The New York Times reports: When a North Korean missile test went awry on Sunday, blowing up seconds after liftoff, there were immediate suspicions that a United States program to sabotage the test flights had struck again. The odds seem highly likely: Eighty-eight percent of the launches of the North’s most threatening missiles have self-destructed since the covert American program was accelerated three years ago.

But even inside the United States Cyber Command and the National Security Agency, where the operation is centered, it is nearly impossible to tell if any individual launch is the victim of a new, innovative approach to foil North Korean missiles with cyber and electronic strikes.

Bad welding, bad parts, bad engineering and bad luck can all play a role in such failures — as it did in the United States’ own missile program, particularly in its early days. And it would require a near impossible degree of forensic investigation to figure out an exact cause, given that the failed North Korean missiles tend to explode, disintegrate in midair and plunge in fragments into faraway seas.

But this much is clear, experts say: The existence of the American program, and whatever it has contributed to North Korea’s remarkable string of troubles, appears to have shaken Pyongyang and led to an internal spyhunt as well as innovative ways to defeat a wide array of enemy cyberstrikes. [Continue reading…]

The same New York Times reporters covered this program in a report published on March 4. Then and now, it’s hard to tell whether these are reports about the sabotage program or elements of the program itself.

Following the March report, Markus Schiller and Peter Hayes wrote:

The New York Times article hearkens back to the movie “Independence Day”, where the world is saved from the Alien invasion by simply planting a computer virus into the mothership’s main computer by somehow just sending it over with a standard laptop.

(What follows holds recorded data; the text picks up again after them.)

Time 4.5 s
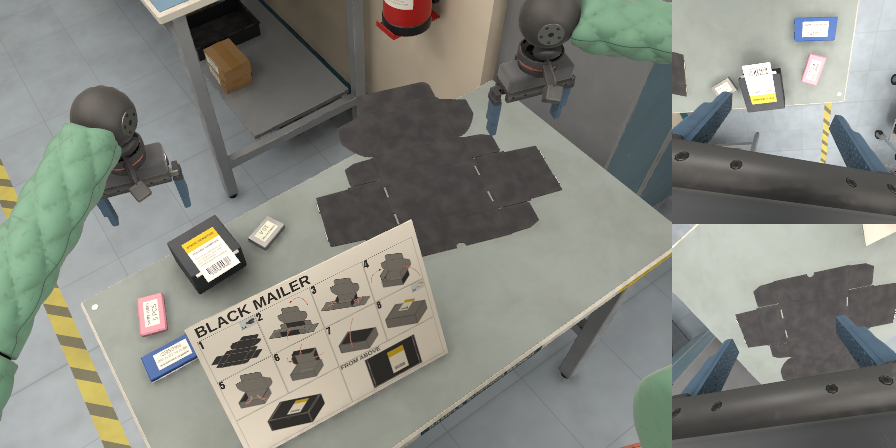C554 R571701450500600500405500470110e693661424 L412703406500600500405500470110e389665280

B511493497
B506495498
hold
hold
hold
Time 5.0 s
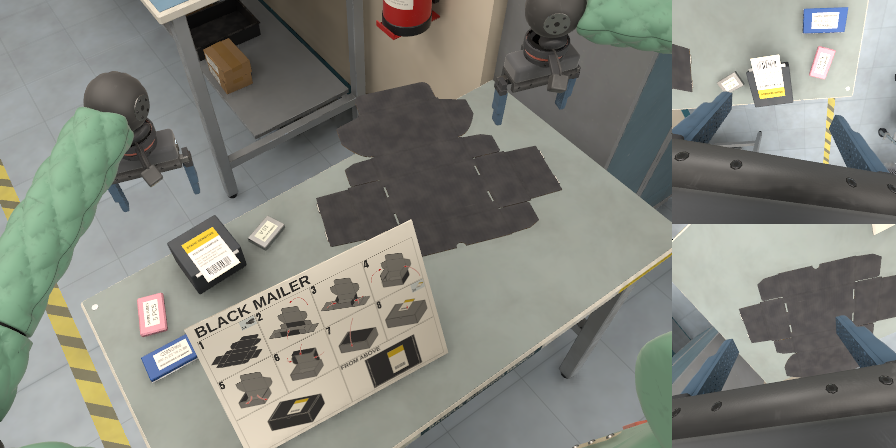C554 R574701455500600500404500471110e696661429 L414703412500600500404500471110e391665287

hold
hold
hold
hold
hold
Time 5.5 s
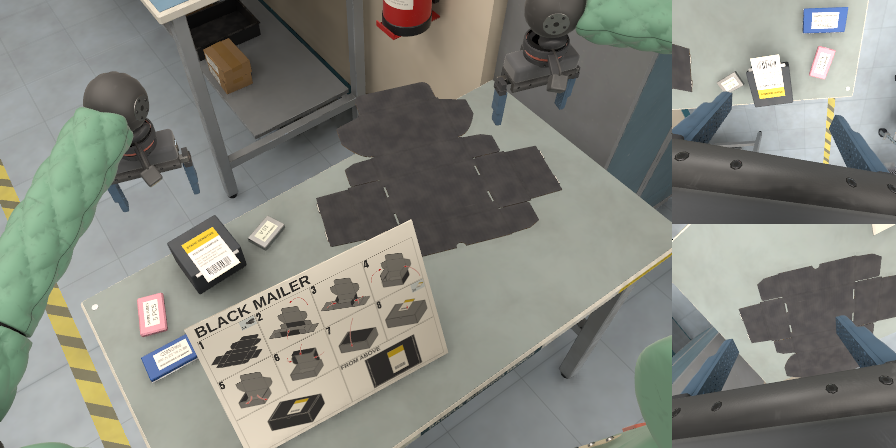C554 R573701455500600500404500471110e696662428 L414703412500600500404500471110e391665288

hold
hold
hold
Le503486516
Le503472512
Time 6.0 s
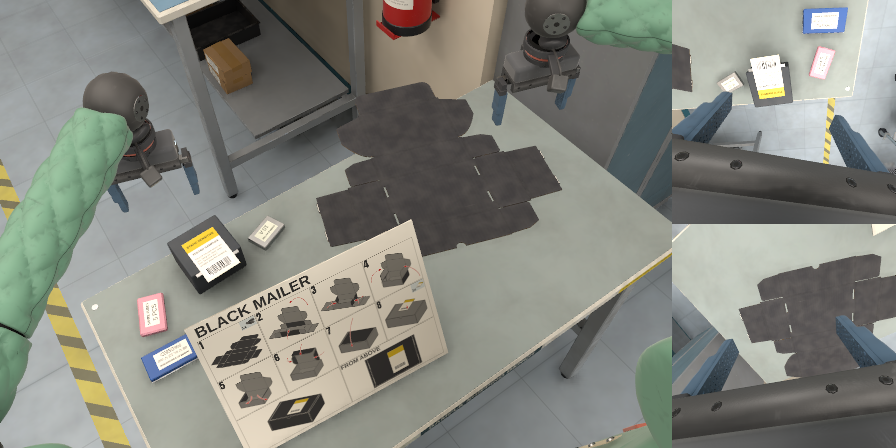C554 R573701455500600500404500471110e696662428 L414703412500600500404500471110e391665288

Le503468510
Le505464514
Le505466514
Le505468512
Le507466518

This might work in movies, but not in reality.

Perhaps the more interesting story is who leaked to the New York Times the claims of the efficacy of cyber attacks on North Korea’s missiles and why now? We wonder if it is part of a policy battle in the course of the Trump Administration’s North Korea policy review, possibly designed to get President Trump’s attention. It might also be an intentional effort to conduct psychological warfare against the DPRK by creating paranoia and purges within the DPRK missile program. It might also be a way to impress allies and third parties that the United States has been doing more behind the scenes than patiently waiting for the DPRK threat to resolve itself and imposing ineffectual sanctions. We don’t know.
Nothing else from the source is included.